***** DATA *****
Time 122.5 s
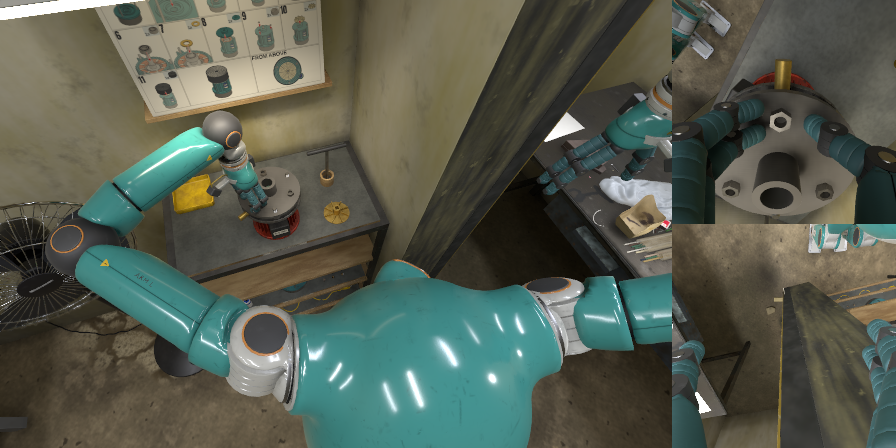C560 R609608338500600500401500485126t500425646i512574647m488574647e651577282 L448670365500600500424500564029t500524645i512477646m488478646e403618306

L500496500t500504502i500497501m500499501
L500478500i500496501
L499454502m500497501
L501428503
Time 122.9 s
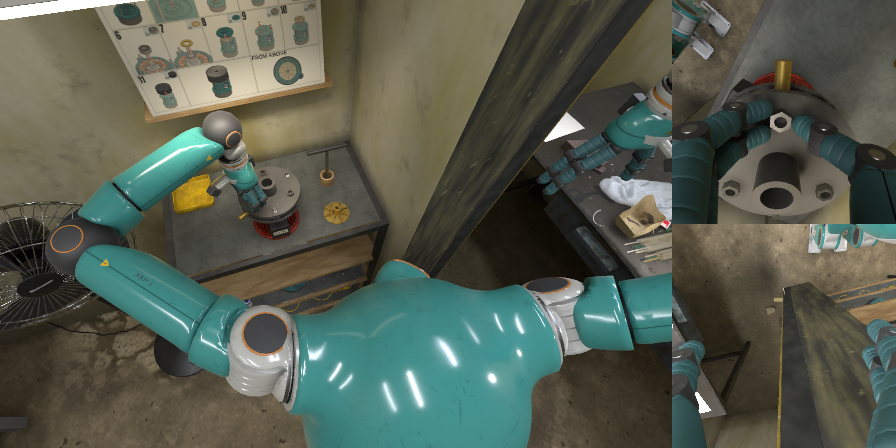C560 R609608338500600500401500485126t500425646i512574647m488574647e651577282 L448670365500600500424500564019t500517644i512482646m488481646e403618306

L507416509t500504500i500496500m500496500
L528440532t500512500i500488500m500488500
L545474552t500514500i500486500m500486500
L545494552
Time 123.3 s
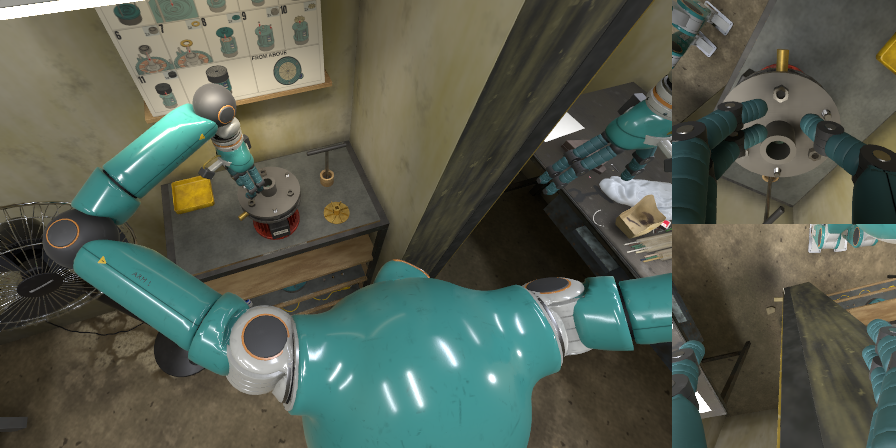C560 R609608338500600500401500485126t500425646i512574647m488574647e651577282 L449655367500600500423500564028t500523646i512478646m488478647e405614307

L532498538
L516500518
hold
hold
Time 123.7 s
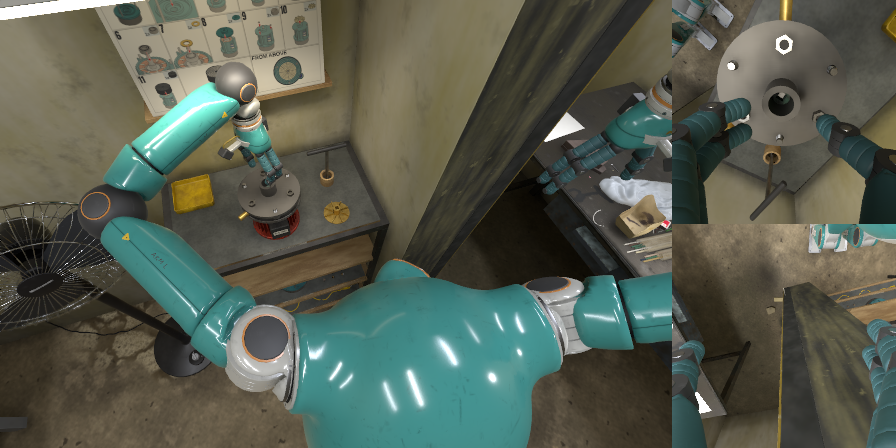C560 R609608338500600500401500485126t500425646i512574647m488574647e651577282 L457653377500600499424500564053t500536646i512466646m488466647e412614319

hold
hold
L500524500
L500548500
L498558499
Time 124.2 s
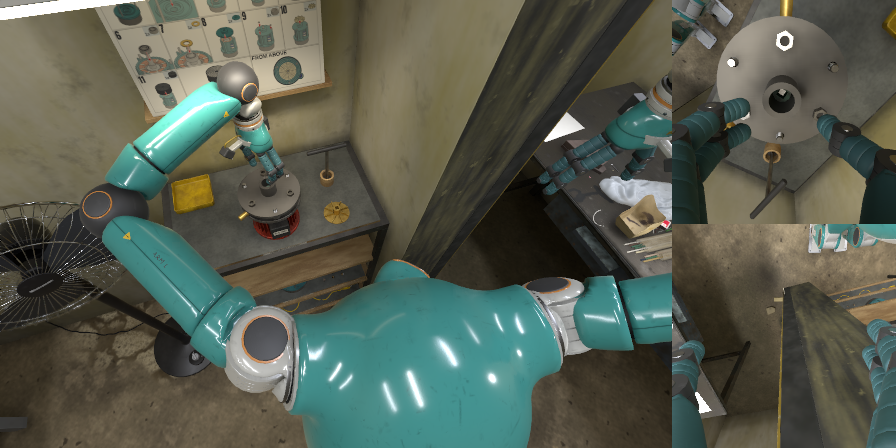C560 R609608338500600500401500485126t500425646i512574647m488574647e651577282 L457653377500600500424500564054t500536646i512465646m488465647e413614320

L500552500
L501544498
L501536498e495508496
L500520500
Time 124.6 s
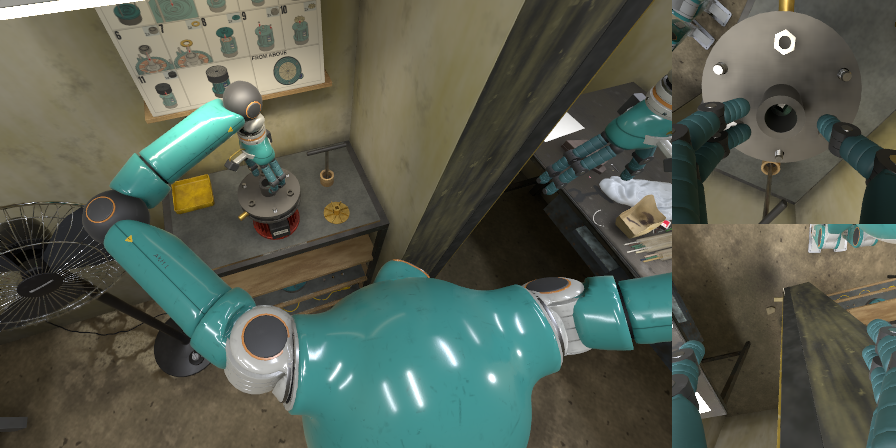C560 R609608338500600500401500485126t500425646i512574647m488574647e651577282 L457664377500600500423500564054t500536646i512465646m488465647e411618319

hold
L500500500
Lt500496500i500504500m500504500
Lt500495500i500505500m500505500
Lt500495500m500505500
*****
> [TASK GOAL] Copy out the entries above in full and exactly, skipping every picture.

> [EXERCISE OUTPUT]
Time 122.5 s
C560 R609608338500600500401500485126t500425646i512574647m488574647e651577282 L448670365500600500424500564029t500524645i512477646m488478646e403618306

L500496500t500504502i500497501m500499501
L500478500i500496501
L499454502m500497501
L501428503
Time 122.9 s
C560 R609608338500600500401500485126t500425646i512574647m488574647e651577282 L448670365500600500424500564019t500517644i512482646m488481646e403618306

L507416509t500504500i500496500m500496500
L528440532t500512500i500488500m500488500
L545474552t500514500i500486500m500486500
L545494552
Time 123.3 s
C560 R609608338500600500401500485126t500425646i512574647m488574647e651577282 L449655367500600500423500564028t500523646i512478646m488478647e405614307

L532498538
L516500518
hold
hold
Time 123.7 s
C560 R609608338500600500401500485126t500425646i512574647m488574647e651577282 L457653377500600499424500564053t500536646i512466646m488466647e412614319

hold
hold
L500524500
L500548500
L498558499
Time 124.2 s
C560 R609608338500600500401500485126t500425646i512574647m488574647e651577282 L457653377500600500424500564054t500536646i512465646m488465647e413614320

L500552500
L501544498
L501536498e495508496
L500520500
Time 124.6 s
C560 R609608338500600500401500485126t500425646i512574647m488574647e651577282 L457664377500600500423500564054t500536646i512465646m488465647e411618319

hold
L500500500
Lt500496500i500504500m500504500
Lt500495500i500505500m500505500
Lt500495500m500505500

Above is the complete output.